R: Variable selection using the "importance spectrum"
varSelImpSpecRF
R Documentation
Variable selection using the "importance spectrum"
Description
Perform variable selection based on a simple heuristic using the
importance spectrum of the
original data compared to the importance spectra from the same data
with the class labels randomly permuted.
A previously fitted random forest (see randomForest).
xdata
A data frame or matrix, with subjects/cases in rows and
variables in columns. NAs not allowed.
Class
The dependent variable; must be a factor.
randomImps
A list with a structure such as the object
return by randomVarImpsRF
.
threshold
The threshold for the selection of variables. See details.
numrandom
The number of random permutations of the class labels.
whichImp
One of impsUnscaled,
impsScaled, impsGini, that correspond, respectively, to
the (unscaled) mean decrease in accuracy, the scaled mean decrease
in accuracy, and the Gini index. See below and
randomForest,
importance and the references for further explanations of the
measures of variable importance.
usingCluster
If TRUE use a cluster to parallelize the calculations.
TheCluster
The name of the cluster, if one is used.
...
Not used.
Details
You can either pass as arguments a valid object for randomImps,
obtained from a previous call to randomVarImpsRF OR
you can pass a covariate data frame and a dependent variable, and
these will be used to obtain the random importances.

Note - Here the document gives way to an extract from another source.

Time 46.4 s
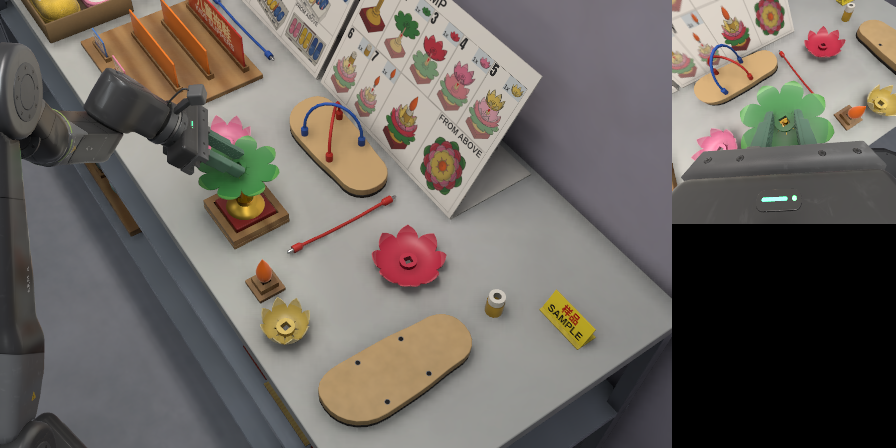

The former is
preferred for normal use, because this function will not returned the
computed random variable importances, and this computation can be
lengthy. If you pass both randomImps, xdata, and Class,
randomImps will be used.
To select variables, start by ordering from largest (i=1) to smallest
(i = p, where p is the number of
variables), the variable importances from the original data and from
each of the data sets with permuted class labels. (So the ordering is
done in each data set independently). Compute
q_i, the 1 - threshold quantile of
the ordered variable importances from the permuted data at ordered
postion i. Then,
starting from i = 1, let i_a be the first i for which
the variable importance from the original data is smaller than
q_i. Select all variables from i=1 to i = i_a - 1.
Value
A vector with the names of the selected variables, ordered by
decreasing importance.
Note
The name
of this function is related to the idea of "importance spectrum plot",
which is the term that Friedman & Meulman, 2005 use in their paper.